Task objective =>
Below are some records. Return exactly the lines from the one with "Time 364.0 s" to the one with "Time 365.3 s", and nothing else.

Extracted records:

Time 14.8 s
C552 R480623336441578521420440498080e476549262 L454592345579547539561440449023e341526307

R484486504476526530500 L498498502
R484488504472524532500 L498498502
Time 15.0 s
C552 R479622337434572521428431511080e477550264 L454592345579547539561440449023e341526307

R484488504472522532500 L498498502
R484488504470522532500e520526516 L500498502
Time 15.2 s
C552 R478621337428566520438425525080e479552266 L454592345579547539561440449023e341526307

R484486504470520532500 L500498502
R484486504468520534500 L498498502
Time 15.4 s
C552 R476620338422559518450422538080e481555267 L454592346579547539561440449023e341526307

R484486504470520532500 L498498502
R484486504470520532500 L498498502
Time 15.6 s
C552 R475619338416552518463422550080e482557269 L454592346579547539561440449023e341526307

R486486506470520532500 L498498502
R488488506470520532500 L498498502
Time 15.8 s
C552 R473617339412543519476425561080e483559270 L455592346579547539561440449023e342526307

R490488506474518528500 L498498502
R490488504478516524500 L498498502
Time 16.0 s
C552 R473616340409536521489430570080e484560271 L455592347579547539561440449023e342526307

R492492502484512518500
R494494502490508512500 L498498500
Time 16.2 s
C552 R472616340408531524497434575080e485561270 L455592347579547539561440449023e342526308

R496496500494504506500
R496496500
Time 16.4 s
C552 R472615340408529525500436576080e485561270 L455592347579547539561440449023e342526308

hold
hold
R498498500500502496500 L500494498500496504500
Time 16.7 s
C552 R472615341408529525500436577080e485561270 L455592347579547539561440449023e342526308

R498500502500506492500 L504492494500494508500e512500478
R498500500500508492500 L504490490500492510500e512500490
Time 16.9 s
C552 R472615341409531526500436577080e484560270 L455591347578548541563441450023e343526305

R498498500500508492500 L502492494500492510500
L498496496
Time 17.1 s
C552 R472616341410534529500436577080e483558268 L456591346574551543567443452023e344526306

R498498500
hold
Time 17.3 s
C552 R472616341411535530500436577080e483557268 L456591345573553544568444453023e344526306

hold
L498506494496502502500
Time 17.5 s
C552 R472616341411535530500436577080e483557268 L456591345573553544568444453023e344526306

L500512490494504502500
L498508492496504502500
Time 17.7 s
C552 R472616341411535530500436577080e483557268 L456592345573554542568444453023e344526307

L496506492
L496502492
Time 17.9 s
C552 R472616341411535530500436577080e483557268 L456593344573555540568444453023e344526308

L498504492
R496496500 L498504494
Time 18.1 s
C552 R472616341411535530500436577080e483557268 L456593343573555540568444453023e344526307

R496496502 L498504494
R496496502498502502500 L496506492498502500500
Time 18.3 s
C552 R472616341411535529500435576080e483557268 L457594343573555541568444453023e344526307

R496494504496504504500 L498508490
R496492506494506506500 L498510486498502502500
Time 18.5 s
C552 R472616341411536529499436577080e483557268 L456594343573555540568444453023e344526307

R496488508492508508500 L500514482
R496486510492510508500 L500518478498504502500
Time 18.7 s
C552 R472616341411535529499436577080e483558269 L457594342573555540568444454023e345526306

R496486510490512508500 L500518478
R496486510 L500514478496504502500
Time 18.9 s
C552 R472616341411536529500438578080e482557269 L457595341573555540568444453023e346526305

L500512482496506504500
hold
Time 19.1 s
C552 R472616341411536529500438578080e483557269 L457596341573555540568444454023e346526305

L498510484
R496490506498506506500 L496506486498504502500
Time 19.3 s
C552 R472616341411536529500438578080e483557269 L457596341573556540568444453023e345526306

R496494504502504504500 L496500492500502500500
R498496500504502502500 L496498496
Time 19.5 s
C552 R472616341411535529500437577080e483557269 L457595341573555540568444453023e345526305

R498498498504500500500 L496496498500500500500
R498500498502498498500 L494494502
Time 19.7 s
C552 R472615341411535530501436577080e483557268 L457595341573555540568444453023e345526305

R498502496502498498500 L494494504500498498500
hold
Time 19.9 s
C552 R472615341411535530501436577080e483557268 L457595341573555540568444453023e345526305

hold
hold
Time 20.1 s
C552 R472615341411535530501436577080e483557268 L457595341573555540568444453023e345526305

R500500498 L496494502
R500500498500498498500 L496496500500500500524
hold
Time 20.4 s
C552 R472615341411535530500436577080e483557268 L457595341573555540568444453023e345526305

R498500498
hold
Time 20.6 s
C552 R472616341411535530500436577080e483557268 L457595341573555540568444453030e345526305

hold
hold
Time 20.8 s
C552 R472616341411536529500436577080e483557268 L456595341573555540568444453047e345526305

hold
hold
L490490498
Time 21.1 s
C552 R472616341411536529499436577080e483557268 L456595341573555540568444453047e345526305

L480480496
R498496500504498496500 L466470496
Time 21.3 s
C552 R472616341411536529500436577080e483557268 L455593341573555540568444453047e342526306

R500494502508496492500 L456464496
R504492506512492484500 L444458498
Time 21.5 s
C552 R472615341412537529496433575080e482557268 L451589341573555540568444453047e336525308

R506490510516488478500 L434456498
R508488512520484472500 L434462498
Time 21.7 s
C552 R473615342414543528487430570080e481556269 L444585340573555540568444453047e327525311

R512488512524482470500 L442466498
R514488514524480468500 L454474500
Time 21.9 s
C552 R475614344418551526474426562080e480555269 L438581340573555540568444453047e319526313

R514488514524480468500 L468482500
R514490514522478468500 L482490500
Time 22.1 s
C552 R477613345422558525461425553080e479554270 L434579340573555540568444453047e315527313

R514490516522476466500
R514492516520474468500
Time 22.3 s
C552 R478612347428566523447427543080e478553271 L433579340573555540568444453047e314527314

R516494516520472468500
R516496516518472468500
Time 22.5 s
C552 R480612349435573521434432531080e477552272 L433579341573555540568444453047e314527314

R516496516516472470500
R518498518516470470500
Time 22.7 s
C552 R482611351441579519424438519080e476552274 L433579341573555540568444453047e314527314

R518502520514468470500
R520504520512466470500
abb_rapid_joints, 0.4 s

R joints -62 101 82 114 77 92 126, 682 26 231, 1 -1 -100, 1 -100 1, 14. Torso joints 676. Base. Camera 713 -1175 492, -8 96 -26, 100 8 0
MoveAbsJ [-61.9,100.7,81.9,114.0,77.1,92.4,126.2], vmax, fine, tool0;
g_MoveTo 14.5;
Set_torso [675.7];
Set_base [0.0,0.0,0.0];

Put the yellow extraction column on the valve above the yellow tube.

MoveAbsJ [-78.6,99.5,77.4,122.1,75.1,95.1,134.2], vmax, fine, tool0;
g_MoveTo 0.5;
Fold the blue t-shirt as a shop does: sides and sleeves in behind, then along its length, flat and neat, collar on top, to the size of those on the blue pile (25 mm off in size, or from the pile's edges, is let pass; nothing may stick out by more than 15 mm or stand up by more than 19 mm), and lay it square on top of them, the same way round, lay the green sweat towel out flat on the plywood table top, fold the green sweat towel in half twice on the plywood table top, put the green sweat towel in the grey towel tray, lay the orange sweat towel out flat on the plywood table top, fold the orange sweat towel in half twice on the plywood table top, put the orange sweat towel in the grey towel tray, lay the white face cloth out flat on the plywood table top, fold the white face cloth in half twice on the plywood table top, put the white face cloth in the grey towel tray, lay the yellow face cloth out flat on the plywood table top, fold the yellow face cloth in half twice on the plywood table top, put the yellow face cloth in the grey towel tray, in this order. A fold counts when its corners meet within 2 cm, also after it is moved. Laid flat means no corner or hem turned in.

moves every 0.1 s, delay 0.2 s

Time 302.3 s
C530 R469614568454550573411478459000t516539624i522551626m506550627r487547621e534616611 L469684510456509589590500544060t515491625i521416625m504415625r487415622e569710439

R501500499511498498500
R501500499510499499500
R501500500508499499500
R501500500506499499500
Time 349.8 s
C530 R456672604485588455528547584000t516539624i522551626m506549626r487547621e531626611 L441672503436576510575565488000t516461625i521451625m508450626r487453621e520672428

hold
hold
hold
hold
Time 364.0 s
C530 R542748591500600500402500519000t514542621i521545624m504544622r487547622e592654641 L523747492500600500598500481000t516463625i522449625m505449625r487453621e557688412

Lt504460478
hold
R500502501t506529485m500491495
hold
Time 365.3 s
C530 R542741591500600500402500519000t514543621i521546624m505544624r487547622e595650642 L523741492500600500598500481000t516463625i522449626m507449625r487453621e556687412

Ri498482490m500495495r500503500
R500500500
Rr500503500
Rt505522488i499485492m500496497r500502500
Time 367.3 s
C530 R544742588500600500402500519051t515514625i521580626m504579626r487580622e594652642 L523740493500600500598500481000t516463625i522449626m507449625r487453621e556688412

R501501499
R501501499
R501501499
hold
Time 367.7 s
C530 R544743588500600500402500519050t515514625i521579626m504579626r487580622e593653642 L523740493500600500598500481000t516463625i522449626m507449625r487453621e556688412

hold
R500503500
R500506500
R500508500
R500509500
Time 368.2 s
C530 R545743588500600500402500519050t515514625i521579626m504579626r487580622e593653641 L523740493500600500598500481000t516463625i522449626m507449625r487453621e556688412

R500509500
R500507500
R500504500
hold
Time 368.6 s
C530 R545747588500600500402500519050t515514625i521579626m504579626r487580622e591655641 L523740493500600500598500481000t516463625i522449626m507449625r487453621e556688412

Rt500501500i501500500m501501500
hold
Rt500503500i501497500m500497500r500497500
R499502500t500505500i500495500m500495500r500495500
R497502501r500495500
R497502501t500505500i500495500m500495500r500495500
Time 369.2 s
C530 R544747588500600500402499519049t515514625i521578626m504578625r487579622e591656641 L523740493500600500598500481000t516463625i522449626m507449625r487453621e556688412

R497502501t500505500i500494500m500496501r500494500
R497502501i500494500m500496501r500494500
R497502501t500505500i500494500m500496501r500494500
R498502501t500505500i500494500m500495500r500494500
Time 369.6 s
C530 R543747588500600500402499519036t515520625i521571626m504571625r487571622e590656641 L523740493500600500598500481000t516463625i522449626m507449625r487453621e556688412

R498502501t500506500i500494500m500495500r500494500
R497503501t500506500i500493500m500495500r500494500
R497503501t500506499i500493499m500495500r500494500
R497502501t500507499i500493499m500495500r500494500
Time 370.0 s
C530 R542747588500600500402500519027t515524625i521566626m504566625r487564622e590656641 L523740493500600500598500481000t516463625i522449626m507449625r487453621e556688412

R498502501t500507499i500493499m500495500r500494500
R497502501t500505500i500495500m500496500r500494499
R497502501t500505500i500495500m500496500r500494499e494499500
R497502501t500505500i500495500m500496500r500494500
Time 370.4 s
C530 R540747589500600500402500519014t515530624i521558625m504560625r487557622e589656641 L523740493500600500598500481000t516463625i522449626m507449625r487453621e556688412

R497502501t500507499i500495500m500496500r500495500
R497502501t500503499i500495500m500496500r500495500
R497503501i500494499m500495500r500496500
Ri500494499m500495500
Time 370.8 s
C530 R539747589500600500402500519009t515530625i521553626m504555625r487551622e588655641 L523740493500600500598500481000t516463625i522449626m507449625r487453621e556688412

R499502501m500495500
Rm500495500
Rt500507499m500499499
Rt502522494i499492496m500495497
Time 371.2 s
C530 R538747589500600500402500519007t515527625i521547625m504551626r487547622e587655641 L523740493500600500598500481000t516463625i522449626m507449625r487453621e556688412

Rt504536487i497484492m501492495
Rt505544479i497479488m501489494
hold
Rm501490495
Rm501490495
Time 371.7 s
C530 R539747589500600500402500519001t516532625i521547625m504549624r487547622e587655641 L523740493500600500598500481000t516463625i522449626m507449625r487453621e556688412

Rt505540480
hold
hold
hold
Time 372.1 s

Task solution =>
Time 364.0 s
C530 R542748591500600500402500519000t514542621i521545624m504544622r487547622e592654641 L523747492500600500598500481000t516463625i522449625m505449625r487453621e557688412

Lt504460478
hold
R500502501t506529485m500491495
hold
Time 365.3 s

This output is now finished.